不過這一切,張都不感興趣,他眨了一下眼睛,那些星系簇又統統熄滅,他的意識沿著目光的軸線,飛越無邊的空間和百億年的時間,一個個星系出現又消失,像不斷被掠過的路標一樣指向那早已消失的星系。終於,那個小小的光點出現在他的虛擬視網膜上:古老的本星系團。張很快從中辨認出了那個遠古的、真正的銀河系,一百二十億年前的銀河系,正在一百二十億光年之外熠熠發光。那小小的一點微光呵,像一隻瀕死的螢火蟲,而曾經有多少代人以為那就是整個宇宙本身。那麼,那個過去的太陽呢?張試圖辨認太陽系的位置,但卻無法從銀河系那朦朧的光斑中分辨出任何單獨的恆星來。張自嘲地笑了笑,縱使他有神的大能,也無法從這一點微光中看出舊日太陽的燦爛陽光,更不可能認出在太陽的庇廕下泛著淡淡的蔚藍色光輝的小小行星。雖然他知道,他所看到的那一點點微光,必然蘊含了一百二十億年前,那尚未毀滅之時的古老故鄉,蘊含了一百二十億年前,拿著簡陋的望遠鏡凝望星空的他自己……

張深深地吸了一口氣,閉上了眼睛。
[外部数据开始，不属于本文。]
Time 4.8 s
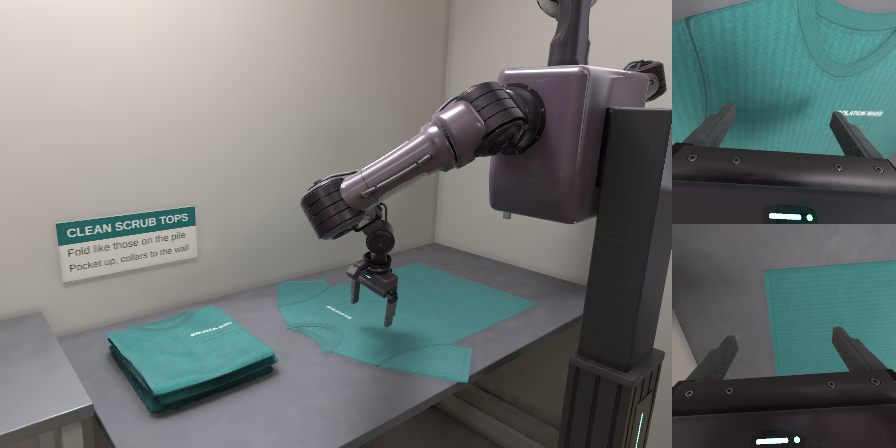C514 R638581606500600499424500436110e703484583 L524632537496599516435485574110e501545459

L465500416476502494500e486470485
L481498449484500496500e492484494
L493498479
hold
他似乎看到了在那個早已毀滅的星球上,在那個連歷史都已湮滅的古老國家,在那個似乎從未存在過的城市中,在那條仍然清晰記得卻又無比遙遠的街道上,一百二十億年前的他自己,一個小小的少年,和同學們一起,歡笑著走向紅旗招展的學校;一個茁壯的青年,在另一座城市的大學中貪婪地攫取著知識;一個靦腆的男生,在月光下吻著一個更靦腆的白衣女孩;一個剛強堅毅的男人,在登上飛船前的最後一刻,向著泣不成聲的家人揮手,忽然淚水衝出了眼眶……他本該和同時代人一起過完渺小而溫馨的一生,然後在兒孫的簇擁中平靜地死去,而不是一百多億年後在宇宙盡頭的另一個星系,用漫長的進化過程讓早已滅絕的人類再度誕生在這個世界上。讓他們重新經歷那些奴役與革命,戰爭與和平,光榮與屈辱,愛情與死亡……然而縱然這個種族與天地同壽,最終仍然要在這個宇宙的大結局中滅亡。
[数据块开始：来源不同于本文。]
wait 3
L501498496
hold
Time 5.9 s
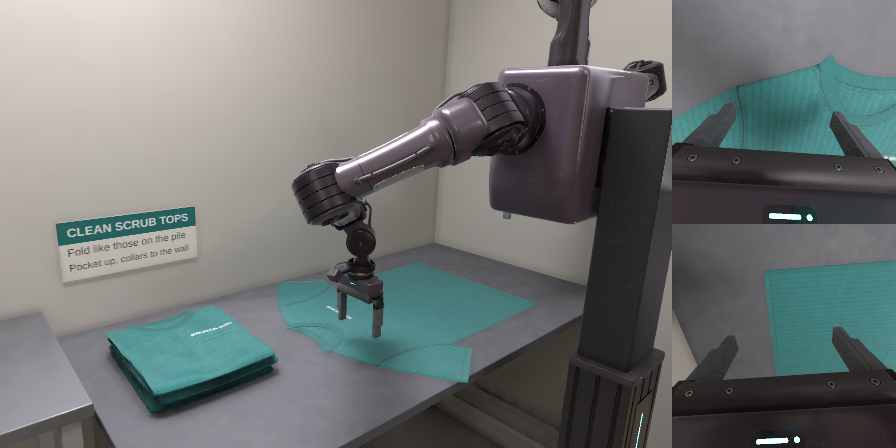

宇宙在不停的膨脹中,而且日益加速,最終空間本身的增生將撕裂一切物質,一切存在。這是這個宇宙中的一切生靈,從藍星上卑下的螞蟻,到統治億萬星系的長老會都無法逃脫的宿命。超空間躍遷、超波屏障、時間停滯……這些無與倫比的神性,仍然建立在簡單樸素的物質基礎上,並永遠逃不開其根本原理的制約:有生就有死。

整個宇宙都沉默不語。張攤開身子,躺在沙灘上,感受著大地那似乎能承載萬物的力量,不知不覺中淚流滿面。聽著似曾相識的海濤聲,張喃喃自語著,用一種已經消亡了一百二十億年的古老語言:「那是地球,我的——地球。」